The mammalian IlF3 and NF90 proteins, involved in several cellular functions, have common N-terminal and central sequences and specific C-terminal regions. These proteins exhibit a large heterogeneity generated by posttranscriptional and posttranslational modifications. Part of their polymorphism is due to the alternative splicing of exon 3 located just downstream of the translation initiation codon. This 39-nucleotide-long exon, not described so far, codes for an N-terminal sequence of 13 residues (ALYHHHFITRRRR) also present in rat and human IlF3 or NF90. Four mRNAs are expressed in mouse brain, two for Ilf3 and two for NF90, differing in their 3' sequence to generate the specific Ilf3 and NF90 C-terminal domains and in the presence or the absence of exon 3 to generate long and short isoforms of both proteins. By RT-PCR, no other variants were found. Combining our results and GenBank sequences, we determined the exon-intron organization of the entire mouse Ilf3 gene divided into 22 exons.

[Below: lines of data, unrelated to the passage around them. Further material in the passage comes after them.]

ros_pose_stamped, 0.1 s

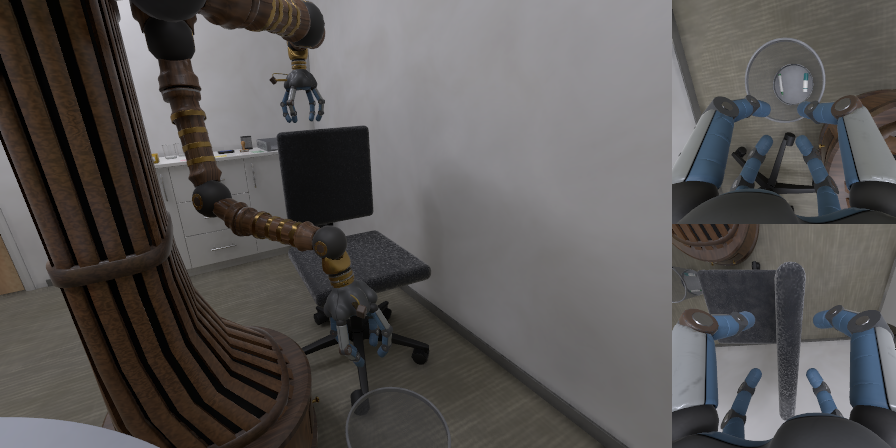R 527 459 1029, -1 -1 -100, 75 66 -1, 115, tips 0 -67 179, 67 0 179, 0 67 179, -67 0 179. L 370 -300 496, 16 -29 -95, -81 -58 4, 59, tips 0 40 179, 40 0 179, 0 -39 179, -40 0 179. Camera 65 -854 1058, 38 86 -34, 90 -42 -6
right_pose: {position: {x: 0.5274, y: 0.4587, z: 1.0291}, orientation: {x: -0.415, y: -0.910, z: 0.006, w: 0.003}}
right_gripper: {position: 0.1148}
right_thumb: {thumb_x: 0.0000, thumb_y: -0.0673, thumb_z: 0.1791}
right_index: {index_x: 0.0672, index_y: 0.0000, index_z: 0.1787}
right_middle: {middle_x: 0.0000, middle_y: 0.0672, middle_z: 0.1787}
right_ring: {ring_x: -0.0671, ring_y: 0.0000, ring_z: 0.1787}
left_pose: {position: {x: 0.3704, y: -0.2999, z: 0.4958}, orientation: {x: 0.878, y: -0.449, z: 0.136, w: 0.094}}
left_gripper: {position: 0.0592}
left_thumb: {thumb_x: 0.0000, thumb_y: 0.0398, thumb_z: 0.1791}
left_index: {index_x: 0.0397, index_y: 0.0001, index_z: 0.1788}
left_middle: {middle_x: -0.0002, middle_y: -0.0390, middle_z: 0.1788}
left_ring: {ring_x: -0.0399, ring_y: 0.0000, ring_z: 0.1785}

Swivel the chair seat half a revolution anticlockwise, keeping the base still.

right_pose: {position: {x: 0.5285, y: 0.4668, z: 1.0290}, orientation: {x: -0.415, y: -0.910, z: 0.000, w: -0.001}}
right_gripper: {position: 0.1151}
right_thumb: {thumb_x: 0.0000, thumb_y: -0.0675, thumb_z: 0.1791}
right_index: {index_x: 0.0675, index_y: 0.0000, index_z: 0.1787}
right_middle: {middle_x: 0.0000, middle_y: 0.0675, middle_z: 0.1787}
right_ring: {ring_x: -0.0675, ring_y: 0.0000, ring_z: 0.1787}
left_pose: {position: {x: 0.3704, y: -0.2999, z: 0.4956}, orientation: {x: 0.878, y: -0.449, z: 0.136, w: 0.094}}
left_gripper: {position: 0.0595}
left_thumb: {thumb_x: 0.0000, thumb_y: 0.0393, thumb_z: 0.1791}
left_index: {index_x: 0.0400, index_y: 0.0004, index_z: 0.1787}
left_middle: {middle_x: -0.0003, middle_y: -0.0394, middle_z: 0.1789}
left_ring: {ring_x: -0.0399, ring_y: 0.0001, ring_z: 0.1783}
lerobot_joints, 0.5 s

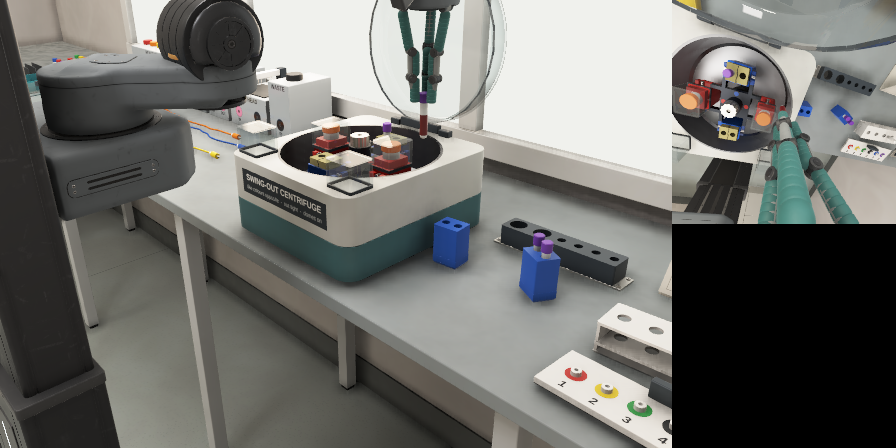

Ilf3 and NF90 associate with the axonal targeting element of Tau mRNA.

In neurons, the selective translocation of Tau mRNA toward axons is due to the presence of a nucleotide sequence located in its 3' untranslated region and serving as axonal targeting element. Using this RNA sequence as a probe by a Northwestern approach, we have detected several proteins that interact with the targeting RNA element and could potentially be involved in Tau mRNA translocation, translation halting, and/or stabilization. Among them, two proteins were identified as the interleukin enhancer binding factor 3 (Ilf3) and NF90, two isoforms derived from a single gene product through alternative splicing. Each protein comprises two double-stranded RNA binding motifs that can interact with the predicted stem-loop secondary structure of the axonal targeting element. Specific antibodies raised against common or specific peptide sequences showed that both Ilf3 and NF90 are polymorphic proteins that are detected in neuronal nuclei and cell bodies, as well as in the proximal neuritic segments. This observation favors the idea that Ilf3 and NF90 are part of a protein complex that escorts Tau mRNA toward the axon.